- Born: 1983 (age 42–43) Brescia, Lombardy, Italy
- Education: University of Pisa
- Scientific career
- Fields: astronomy, planetary science
- Workplaces: ESA Centre for Earth Observation Pan-STARRS

= Marco Micheli =

Italian astronomer

Marco Micheli (born 1983) is an Italian astronomer and a discoverer of minor planets. He is a researcher at the Centre for Earth Observation of ESA's Space Situational Awareness Programme in Italy.

== Career ==

Micheli was born in Brescia, Italy, in 1983. He graduated in 2007 in astronomy and astrophysics at the University of Pisa with a thesis on the YORP effect, and moved for his doctorate to the University of Hawaii where he studied Near-Earth objects and how their streams cause meteor showers. He then moved to ESA's Centre for Earth Observation in Frascati, Italy.

As a member of the Pan-STARRS astronomical survey team, he holds the record of new asteroids detected in a single night since 29 January 2011. According to the Minor Planet Center (MPC) he discovered between 2005 and 2010 twelve asteroids, partly in collaboration with Wladimiro Marinello and Gianpaolo Pizzetti (see list).

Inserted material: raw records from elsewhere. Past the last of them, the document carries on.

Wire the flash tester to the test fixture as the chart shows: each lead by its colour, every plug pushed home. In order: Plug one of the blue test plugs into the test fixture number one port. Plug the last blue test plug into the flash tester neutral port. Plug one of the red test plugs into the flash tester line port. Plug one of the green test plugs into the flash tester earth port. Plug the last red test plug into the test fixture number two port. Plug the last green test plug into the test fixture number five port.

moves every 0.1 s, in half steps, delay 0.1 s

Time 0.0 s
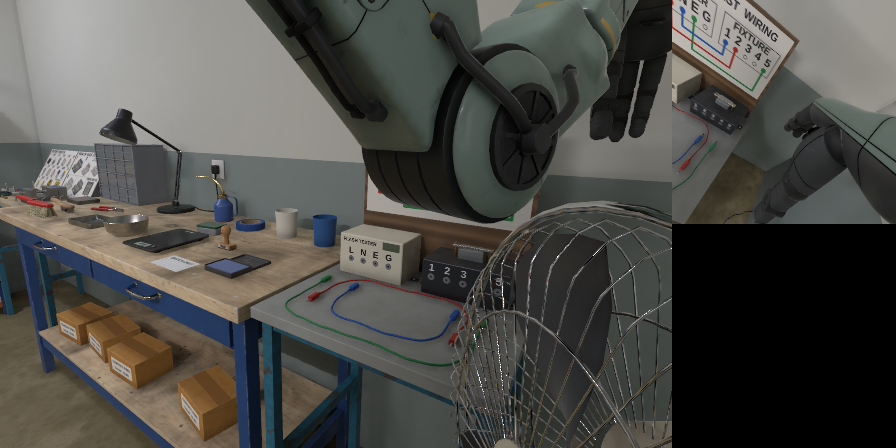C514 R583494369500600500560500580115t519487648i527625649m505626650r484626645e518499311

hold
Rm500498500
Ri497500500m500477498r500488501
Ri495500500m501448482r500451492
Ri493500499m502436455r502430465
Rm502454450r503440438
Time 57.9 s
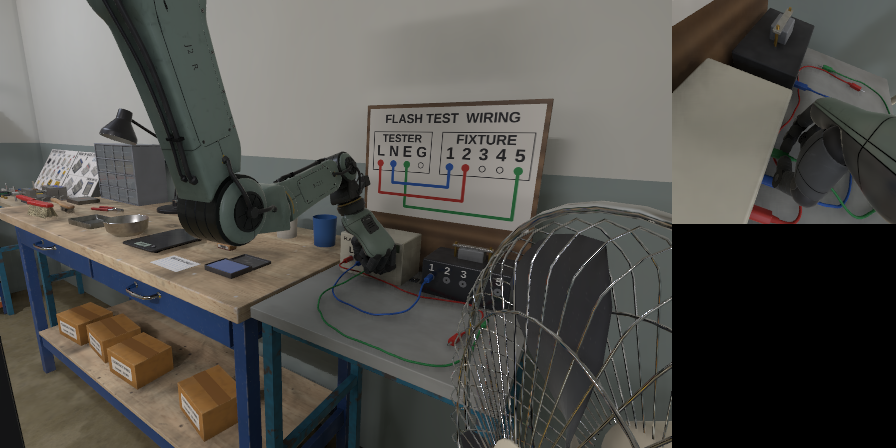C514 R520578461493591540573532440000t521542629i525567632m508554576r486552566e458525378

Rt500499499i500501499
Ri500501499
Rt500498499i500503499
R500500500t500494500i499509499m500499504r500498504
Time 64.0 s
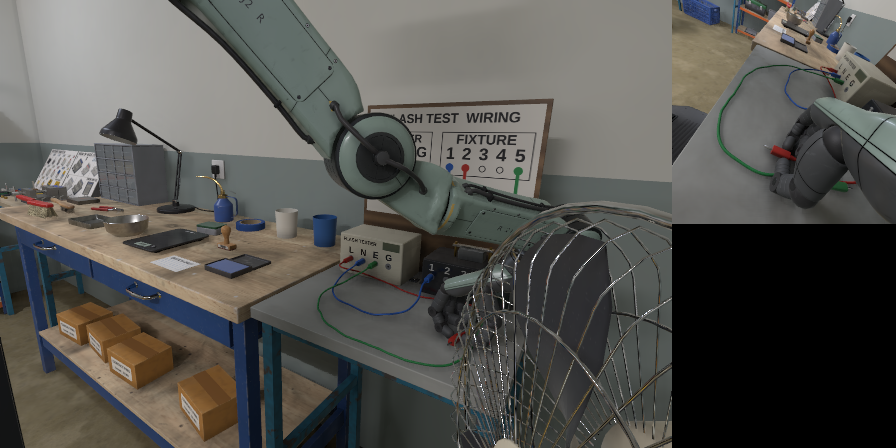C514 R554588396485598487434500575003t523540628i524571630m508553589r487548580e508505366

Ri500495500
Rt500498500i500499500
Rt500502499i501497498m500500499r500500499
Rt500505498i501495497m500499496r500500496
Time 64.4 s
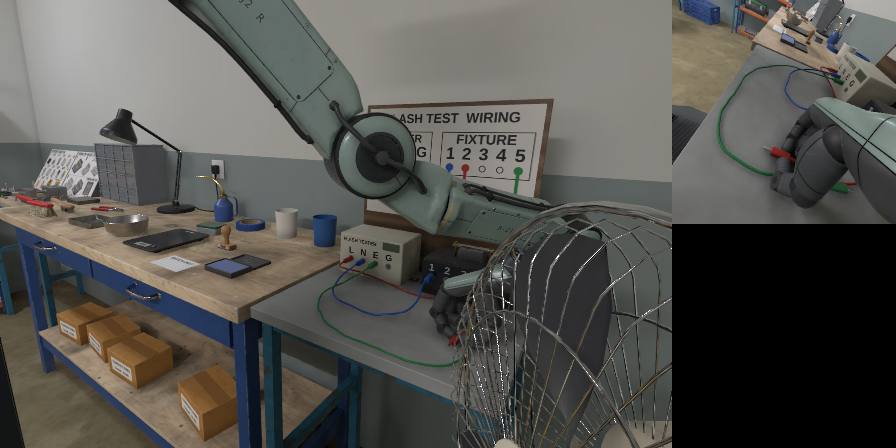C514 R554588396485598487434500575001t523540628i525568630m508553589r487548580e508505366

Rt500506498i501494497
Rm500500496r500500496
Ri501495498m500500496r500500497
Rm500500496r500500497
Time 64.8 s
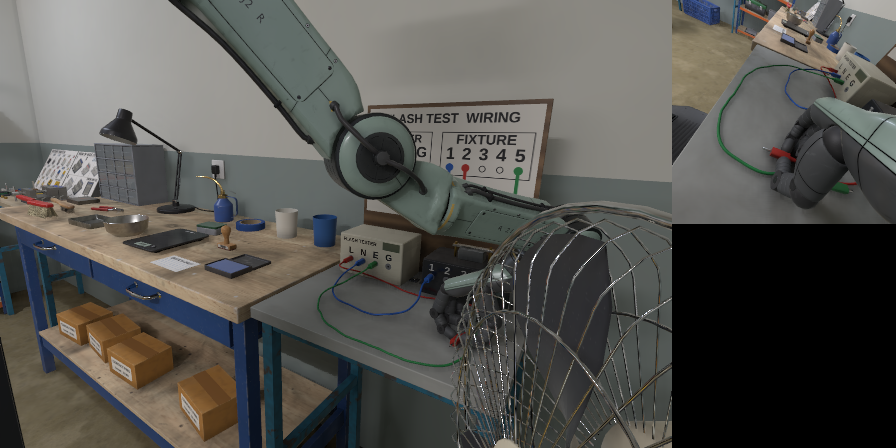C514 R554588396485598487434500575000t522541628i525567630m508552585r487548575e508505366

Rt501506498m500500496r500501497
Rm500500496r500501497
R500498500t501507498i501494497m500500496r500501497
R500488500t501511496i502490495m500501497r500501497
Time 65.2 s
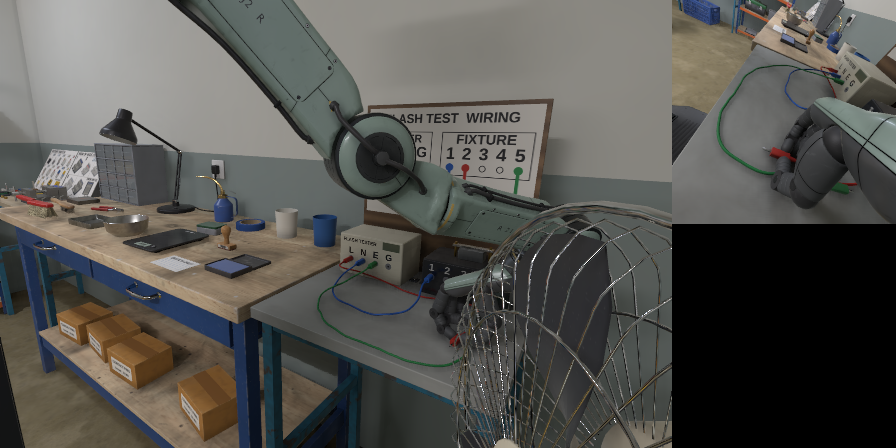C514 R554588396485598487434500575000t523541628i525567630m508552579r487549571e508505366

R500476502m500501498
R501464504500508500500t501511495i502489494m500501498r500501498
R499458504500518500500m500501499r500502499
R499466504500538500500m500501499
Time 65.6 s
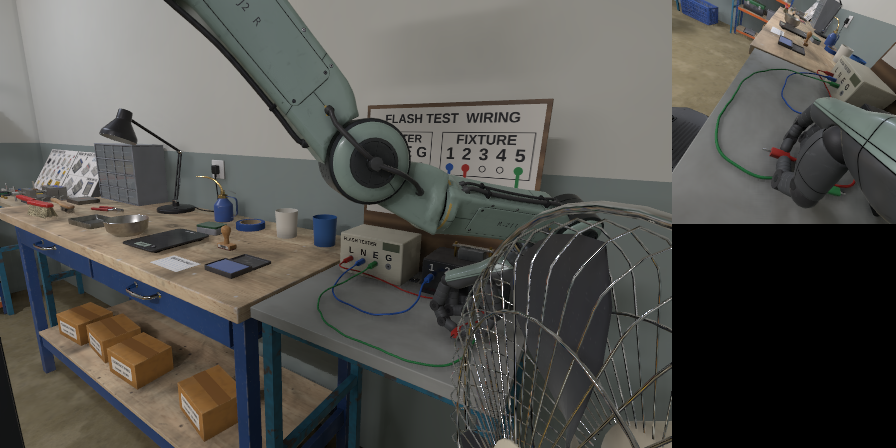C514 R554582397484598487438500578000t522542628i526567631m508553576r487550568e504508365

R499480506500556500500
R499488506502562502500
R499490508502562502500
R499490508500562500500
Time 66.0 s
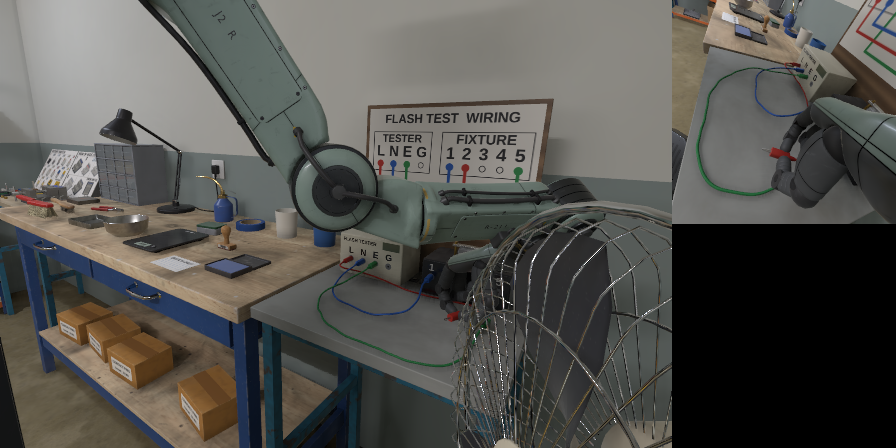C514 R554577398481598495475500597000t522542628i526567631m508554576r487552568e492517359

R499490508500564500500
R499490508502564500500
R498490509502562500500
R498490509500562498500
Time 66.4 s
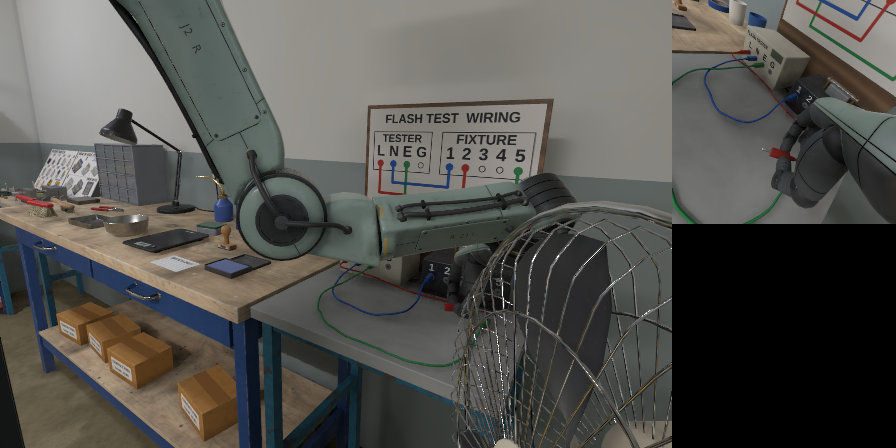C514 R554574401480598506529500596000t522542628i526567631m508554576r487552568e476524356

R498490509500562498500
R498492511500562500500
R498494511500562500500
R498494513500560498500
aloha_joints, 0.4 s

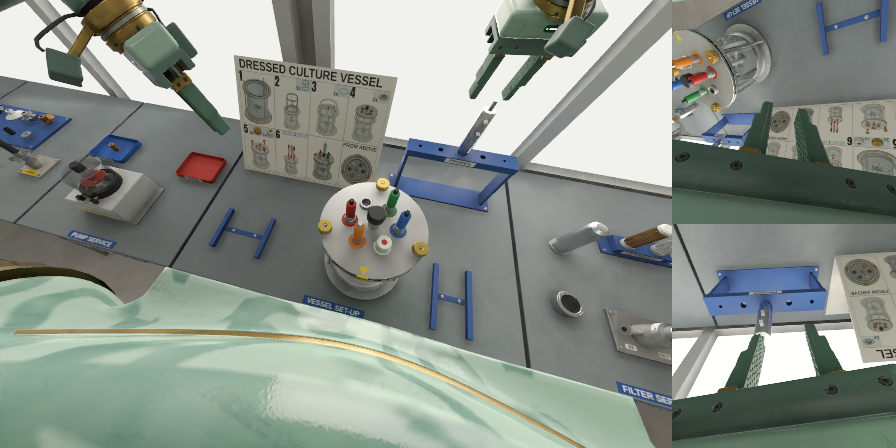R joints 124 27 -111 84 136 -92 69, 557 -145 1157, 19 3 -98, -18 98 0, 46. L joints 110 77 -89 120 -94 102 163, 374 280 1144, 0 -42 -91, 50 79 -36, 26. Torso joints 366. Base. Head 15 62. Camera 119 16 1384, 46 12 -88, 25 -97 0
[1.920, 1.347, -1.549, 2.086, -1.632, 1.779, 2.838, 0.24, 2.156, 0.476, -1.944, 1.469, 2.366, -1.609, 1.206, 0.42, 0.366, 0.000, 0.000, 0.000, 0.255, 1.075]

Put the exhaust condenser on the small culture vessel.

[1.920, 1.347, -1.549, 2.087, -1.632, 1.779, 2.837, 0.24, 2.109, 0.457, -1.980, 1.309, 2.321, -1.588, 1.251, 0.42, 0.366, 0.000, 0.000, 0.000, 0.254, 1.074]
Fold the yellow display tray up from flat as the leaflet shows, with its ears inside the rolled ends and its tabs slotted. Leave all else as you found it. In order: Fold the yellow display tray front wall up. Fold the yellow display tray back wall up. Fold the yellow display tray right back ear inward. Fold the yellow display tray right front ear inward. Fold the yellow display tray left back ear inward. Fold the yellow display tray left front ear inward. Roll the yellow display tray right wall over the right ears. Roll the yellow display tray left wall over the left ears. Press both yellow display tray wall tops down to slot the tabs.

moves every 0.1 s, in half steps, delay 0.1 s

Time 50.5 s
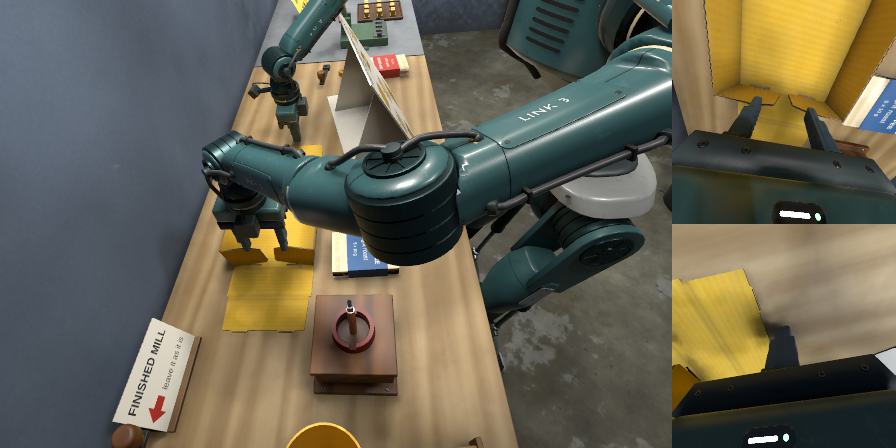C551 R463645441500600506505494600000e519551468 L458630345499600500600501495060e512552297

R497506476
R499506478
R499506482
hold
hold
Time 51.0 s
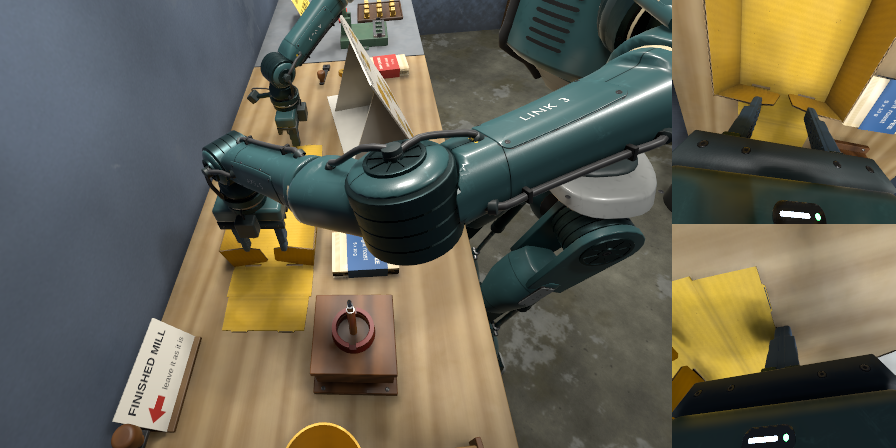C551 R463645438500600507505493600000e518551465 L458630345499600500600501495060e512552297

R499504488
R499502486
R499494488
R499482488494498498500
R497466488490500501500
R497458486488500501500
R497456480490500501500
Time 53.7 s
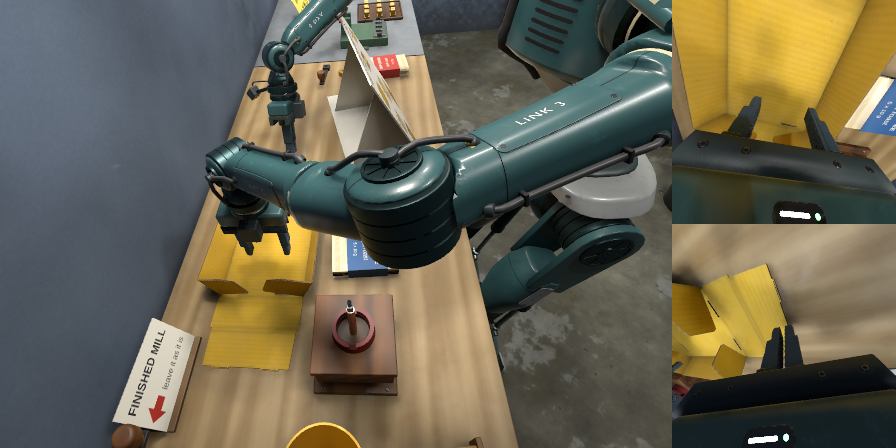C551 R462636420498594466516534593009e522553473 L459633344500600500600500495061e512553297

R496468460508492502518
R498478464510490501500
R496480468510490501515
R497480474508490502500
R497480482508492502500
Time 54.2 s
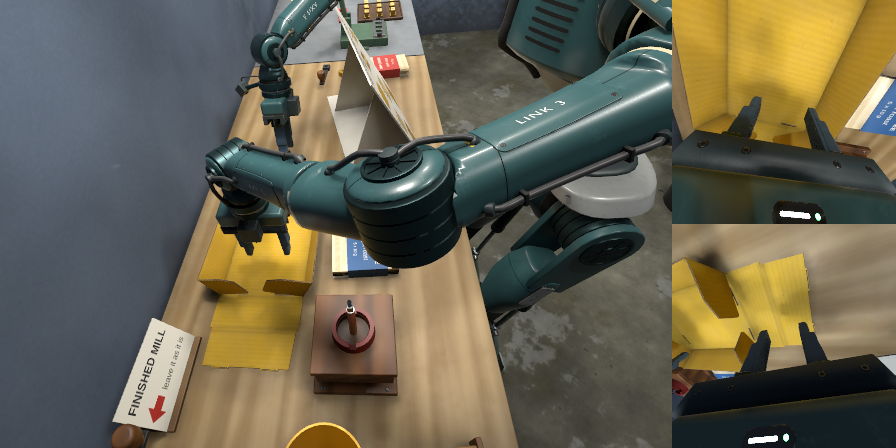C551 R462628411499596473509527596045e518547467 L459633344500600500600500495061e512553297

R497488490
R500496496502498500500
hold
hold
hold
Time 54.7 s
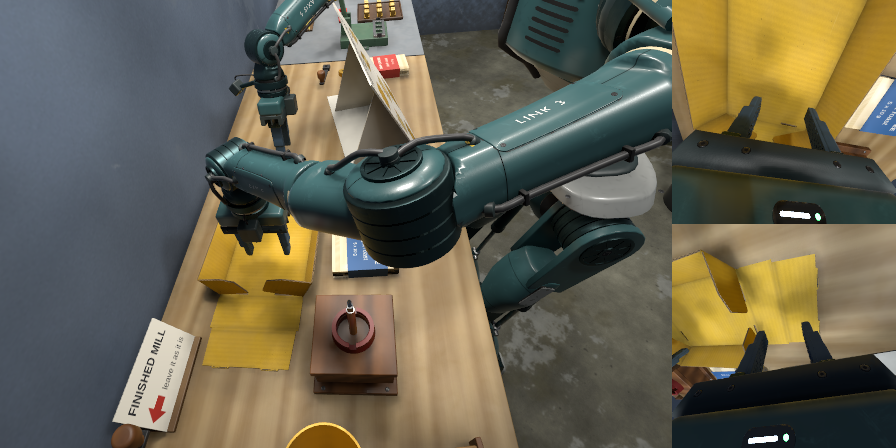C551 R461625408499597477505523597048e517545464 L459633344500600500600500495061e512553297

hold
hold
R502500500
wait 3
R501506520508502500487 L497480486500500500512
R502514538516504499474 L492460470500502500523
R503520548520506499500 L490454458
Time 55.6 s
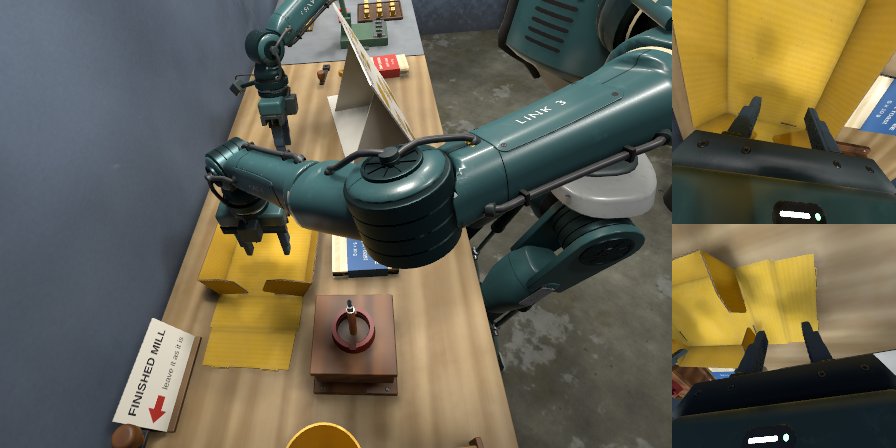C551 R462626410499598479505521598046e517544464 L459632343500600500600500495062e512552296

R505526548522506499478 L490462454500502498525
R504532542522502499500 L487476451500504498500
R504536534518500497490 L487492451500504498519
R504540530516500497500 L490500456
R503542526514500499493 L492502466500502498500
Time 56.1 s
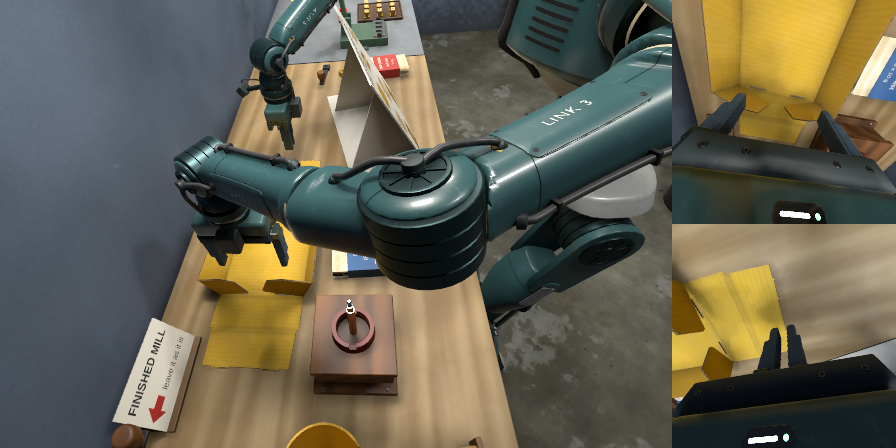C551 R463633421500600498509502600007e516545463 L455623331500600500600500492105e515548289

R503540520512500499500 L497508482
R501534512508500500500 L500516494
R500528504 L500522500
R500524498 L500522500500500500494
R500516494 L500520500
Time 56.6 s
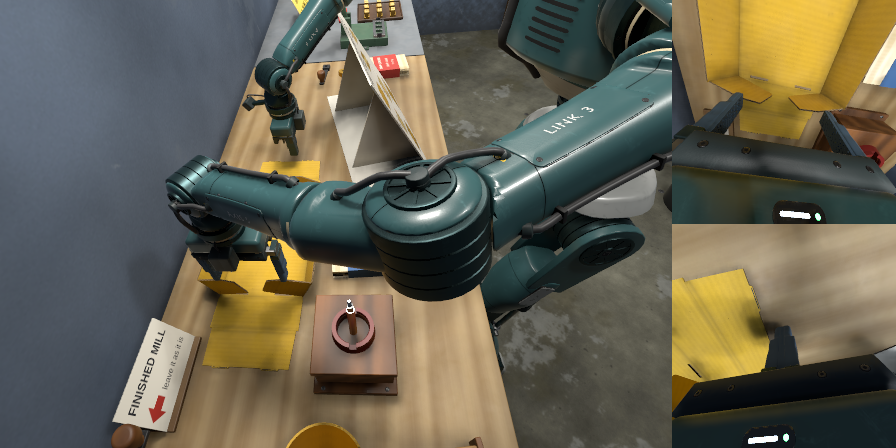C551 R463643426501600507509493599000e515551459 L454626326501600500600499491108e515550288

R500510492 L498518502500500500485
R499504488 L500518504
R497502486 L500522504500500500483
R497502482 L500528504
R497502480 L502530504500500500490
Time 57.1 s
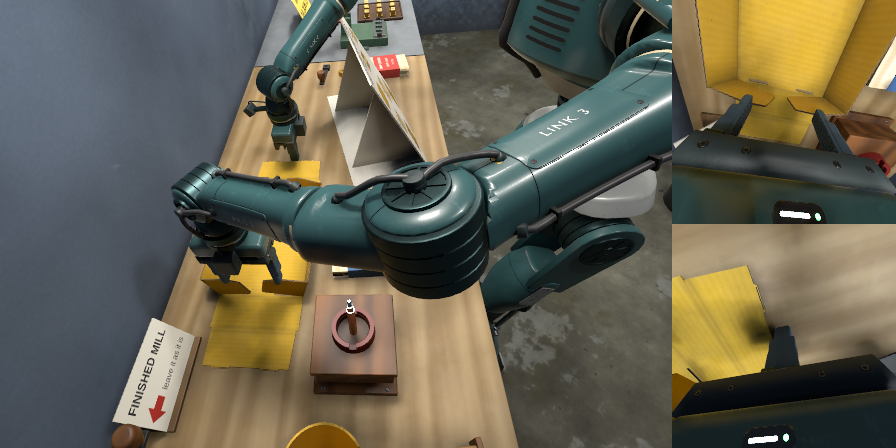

In June 2018 he published a study on 1I/ʻOumuamua, the first Interstellar object, where the discovery of a non-gravitational acceleration acting on the object is reported. This suggests that the celestial body may be a comet, although it has not shown any noticeable activity in the visual spectrum during transit in the Solar System.

=== List of discovered minor planets ===

| 177853 Lumezzane | 5 August 2005 | list^{[A]} |
| 229836 Wladimarinello | 28 August 2009 | list^{[A]} |
| 233559 Pizzetti | 4 August 2007 | list^{[B]} |
| 266710 Pedrettiadriana | 31 August 2009 | list |
| (284994) 2010 KD_{60} | 20 May 2010 | list |
| 352148 Tarcisiozani | 4 August 2007 | list^{[A]} |
| (379472) 2010 DT_{40} | 16 February 2010 | list |

| (406983) 2009 RE_{5} | 14 September 2009 | list |
| (407261) 2010 BQ_{3} | 21 January 2010 | list |
| (436214) 2009 XR_{22} | 13 December 2009 | list |
| (485044) 2010 AA_{78} | 15 January 2010 | list |
| (485914) 2012 GZ_{15} | 13 December 2010 | list |
Co-discovery made with: ^{A} G. P. Pizzetti and ^{B} W. Marinello

== Awards and honors ==

Asteroid 10277 Micheli, discovered by American astronomer Schelte Bus at the Siding Spring Observatory in 1981, was named in his honor. The official was published by the MPC on 13 April 2017 (M.P.C. 103974).